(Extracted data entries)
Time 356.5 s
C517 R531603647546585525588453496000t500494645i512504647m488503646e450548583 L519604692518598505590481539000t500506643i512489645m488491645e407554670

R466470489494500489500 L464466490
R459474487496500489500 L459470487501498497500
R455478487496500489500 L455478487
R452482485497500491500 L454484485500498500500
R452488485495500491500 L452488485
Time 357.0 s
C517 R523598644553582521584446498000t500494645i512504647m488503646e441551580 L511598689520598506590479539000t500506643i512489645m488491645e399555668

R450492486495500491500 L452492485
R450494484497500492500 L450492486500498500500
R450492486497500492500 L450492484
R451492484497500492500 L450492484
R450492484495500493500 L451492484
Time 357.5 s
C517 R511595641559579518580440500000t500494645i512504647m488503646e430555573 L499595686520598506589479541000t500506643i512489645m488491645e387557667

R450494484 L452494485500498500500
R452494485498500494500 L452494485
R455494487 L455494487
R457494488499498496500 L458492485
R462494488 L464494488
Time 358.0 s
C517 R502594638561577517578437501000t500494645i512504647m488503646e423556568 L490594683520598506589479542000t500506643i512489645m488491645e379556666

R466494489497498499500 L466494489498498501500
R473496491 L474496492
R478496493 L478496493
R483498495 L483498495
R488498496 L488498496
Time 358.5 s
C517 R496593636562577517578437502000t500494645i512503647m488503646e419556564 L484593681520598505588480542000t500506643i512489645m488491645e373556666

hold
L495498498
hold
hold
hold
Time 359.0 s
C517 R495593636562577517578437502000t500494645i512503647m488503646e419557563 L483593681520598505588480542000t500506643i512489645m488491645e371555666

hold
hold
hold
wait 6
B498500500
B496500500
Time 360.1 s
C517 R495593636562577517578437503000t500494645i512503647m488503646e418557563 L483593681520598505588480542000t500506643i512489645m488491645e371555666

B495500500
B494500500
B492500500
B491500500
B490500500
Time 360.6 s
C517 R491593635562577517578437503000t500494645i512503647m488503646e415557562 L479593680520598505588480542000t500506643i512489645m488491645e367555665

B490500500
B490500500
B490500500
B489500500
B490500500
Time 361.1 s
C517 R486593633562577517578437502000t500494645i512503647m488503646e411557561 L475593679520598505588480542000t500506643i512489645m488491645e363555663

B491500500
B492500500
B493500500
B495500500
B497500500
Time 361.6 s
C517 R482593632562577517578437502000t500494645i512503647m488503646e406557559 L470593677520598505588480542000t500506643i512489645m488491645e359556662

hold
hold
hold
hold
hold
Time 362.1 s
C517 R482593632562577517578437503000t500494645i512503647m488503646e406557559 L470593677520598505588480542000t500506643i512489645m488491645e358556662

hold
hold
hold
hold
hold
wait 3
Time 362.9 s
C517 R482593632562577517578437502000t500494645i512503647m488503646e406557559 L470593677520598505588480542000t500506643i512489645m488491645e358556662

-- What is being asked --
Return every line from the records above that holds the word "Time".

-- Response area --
Time 356.5 s
Time 357.0 s
Time 357.5 s
Time 358.0 s
Time 358.5 s
Time 359.0 s
Time 360.1 s
Time 360.6 s
Time 361.1 s
Time 361.6 s
Time 362.1 s
Time 362.9 s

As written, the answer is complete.